Tra i libri che hanno maggiormente influenzato la cultura del Novecento, va certamente annoverato Il ramo d’oro di James Frazer. Testo enciclopedico che suscitò un serrato dibattito tra gli intellettuali costretti, loro malgrado, a confrontarsi con l’arcaico, con visioni del mondo lontanissime ed antitetiche rispetto a quella moderna. Tracce significative Frazer, con la sua opera, lasciò su alcune delle menti più acute del secolo XX: da Freud a Eliot, da Wittgenstein (che lo criticò) ai Ritualisti di Cambridge. La complessità del pensiero dell’etnologo inglese, nonché la sua eco nel contesto socio-culturale primo novecentesco, sono state ricostruite da Giacomo Scarpelli, docente di Storia della filosofia all’università di Modena e Reggio Emilia in, Il razionalista pagano. Frazer e la filosofia del mito, nelle librerie per Meltemi editore (per ordini: 02/22471892, euro 20,00, pp. 285). La prima parte del volume consta della presentazione del percorso intellettuale frazeriano, da cui emergono le convergenze con una serie di autori quali Vico e Renan. Nella seconda parte vengono, invece, rintracciate le consonanze di prospettiva con la narrativa di Hardy e soprattutto con Freud.

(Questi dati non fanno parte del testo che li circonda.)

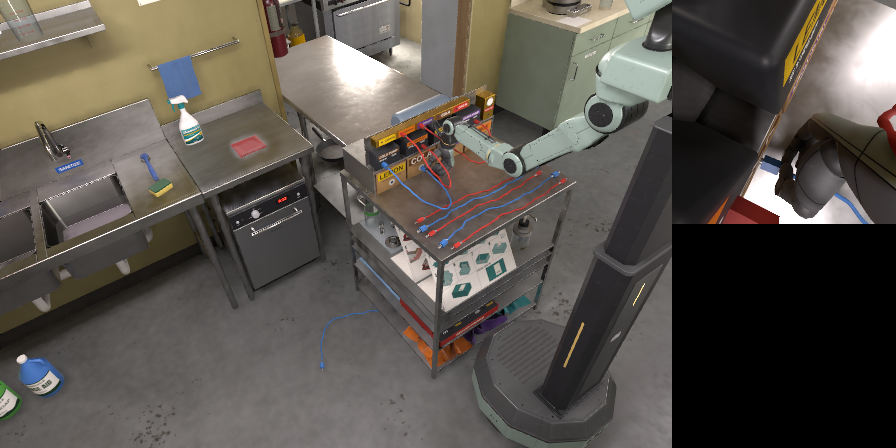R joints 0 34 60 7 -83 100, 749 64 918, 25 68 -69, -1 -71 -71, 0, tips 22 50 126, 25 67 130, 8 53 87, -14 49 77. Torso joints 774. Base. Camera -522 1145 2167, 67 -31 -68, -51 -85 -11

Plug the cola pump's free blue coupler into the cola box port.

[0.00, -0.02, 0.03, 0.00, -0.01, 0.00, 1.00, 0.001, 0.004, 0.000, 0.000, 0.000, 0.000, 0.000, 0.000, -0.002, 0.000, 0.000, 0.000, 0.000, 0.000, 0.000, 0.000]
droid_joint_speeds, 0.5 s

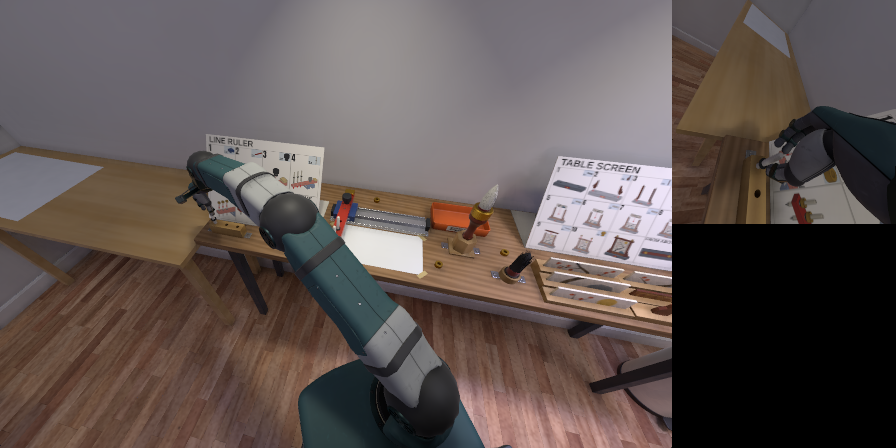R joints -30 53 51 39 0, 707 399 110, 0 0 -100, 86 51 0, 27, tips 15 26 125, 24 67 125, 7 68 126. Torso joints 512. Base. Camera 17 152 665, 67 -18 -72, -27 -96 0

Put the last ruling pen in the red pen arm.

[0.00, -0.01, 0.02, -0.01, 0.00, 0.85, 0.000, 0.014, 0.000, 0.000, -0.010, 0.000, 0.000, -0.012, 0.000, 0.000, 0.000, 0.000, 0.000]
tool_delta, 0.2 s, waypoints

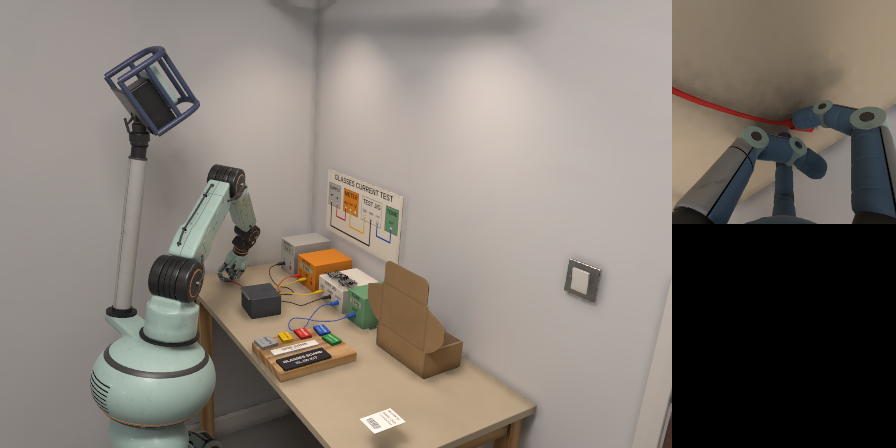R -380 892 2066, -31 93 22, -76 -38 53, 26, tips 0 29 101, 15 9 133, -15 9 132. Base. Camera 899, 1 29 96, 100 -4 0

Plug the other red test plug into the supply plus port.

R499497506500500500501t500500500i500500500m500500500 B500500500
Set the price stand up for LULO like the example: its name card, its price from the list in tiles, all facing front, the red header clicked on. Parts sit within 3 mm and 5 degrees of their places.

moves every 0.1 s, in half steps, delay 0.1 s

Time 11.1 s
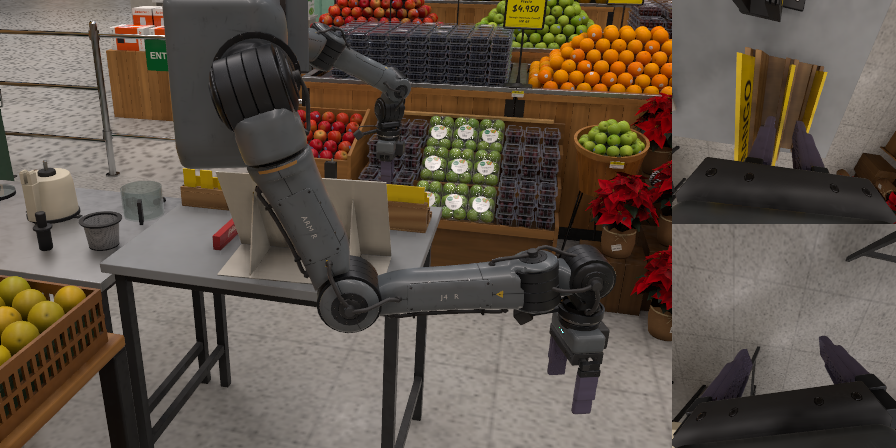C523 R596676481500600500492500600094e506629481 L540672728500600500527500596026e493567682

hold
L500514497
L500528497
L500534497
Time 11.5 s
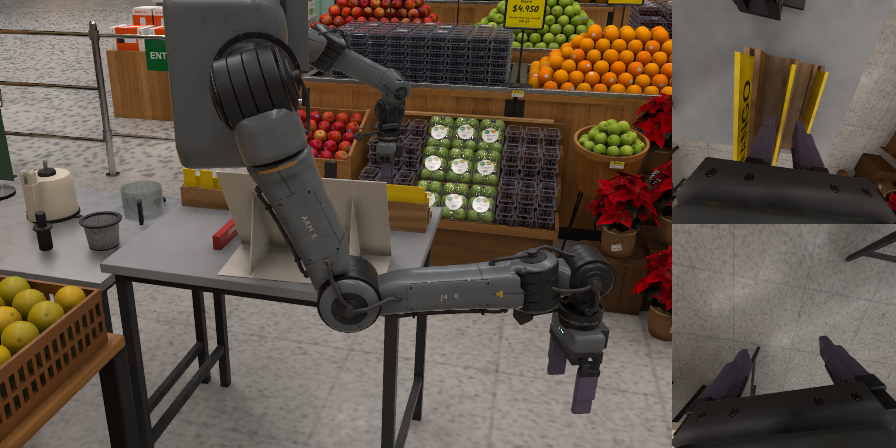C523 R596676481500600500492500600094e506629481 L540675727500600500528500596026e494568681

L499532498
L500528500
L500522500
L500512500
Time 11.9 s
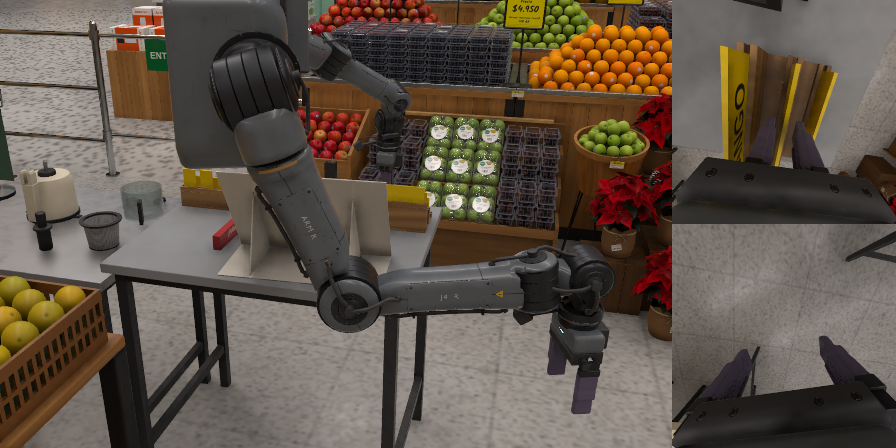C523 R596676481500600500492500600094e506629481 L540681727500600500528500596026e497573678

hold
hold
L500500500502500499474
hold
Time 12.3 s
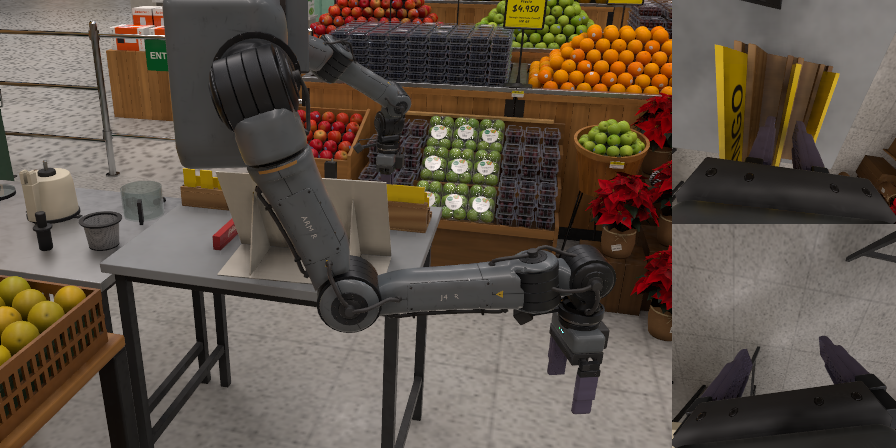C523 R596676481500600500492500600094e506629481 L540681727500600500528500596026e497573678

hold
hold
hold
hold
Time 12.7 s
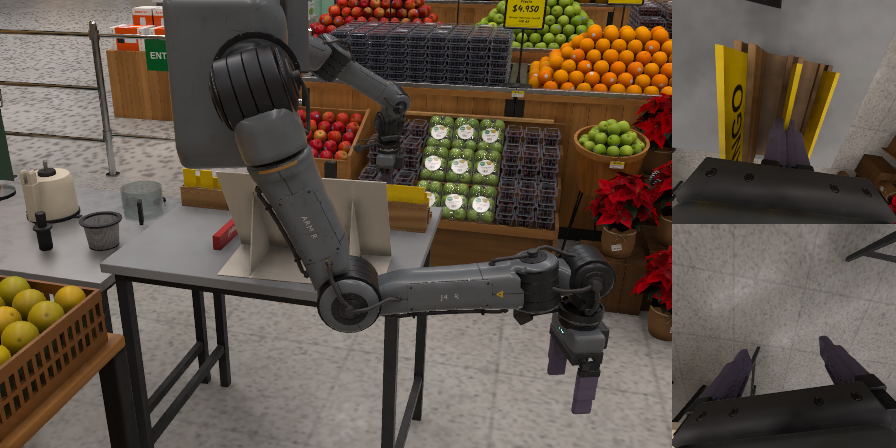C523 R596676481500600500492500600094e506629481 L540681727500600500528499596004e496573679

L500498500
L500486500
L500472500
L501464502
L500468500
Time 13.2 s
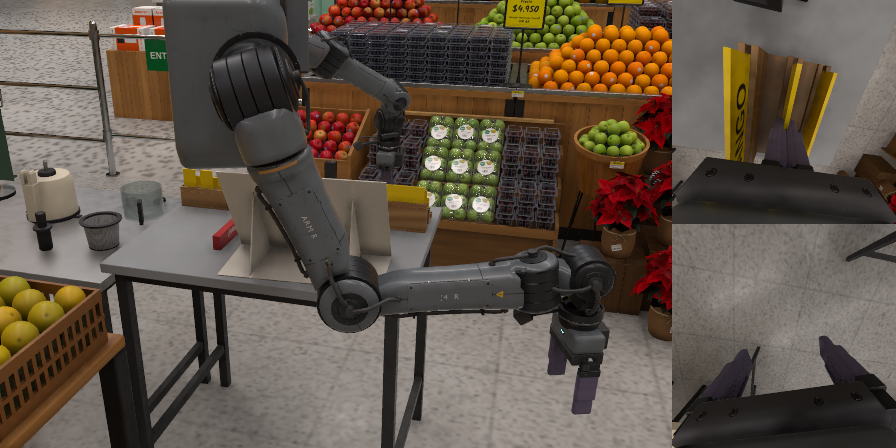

Scarpelli è convinto, e questo è il vero motivo di interesse del volume, che il contributo più duraturo fornito da Frazer alla contemporaneità, vada rintracciato nell’aver collocato le vicende di dei ed eroi antichi: «al centro di una riflessione culturale creativa, identificandole quali metafore e allegorie dell’inconscio dell’Homo sapiens» (pp. 9-10). Il cuore vitale del pensiero frazeriano è, dunque, la filosofia del mito. Quindi, anche se l’etnologo positivista ebbe un approccio razionalista all’Antico, al contempo incontrò le sue realtà più profonde empaticamente, pervaso da un anelito nostalgico e di rimpianto. E’ noto: al centro del suo capolavoro sta la leggenda del ramo d’oro narrata nell’Eneide e commentata dal grammatico Servio, ambientata nel Lazio arcaico. Quest’interesse era maturato in lui fin dal 1874, anno in cui fu ammesso al Trinity College di Cambridge, dove si addottorò in studi classici. Ebbe una formazione a tutto tondo, in cui un ruolo di rilievo svolsero gli studi giuridici e il pensiero evoluzionista di Darwin e Spencer. Da quest’ultimo trasse il metodo centrato sullo: «sviluppo graduale delle culture, tra loro comparabili» (p. 22). Davvero dirimente per l’impostazione della sua ricerca, fu l’incontro con il semitista Robertson Smith, che stava elaborando un’interpretazione del sacrificio animale come rito trasfigurato dell’uccisione di un dio.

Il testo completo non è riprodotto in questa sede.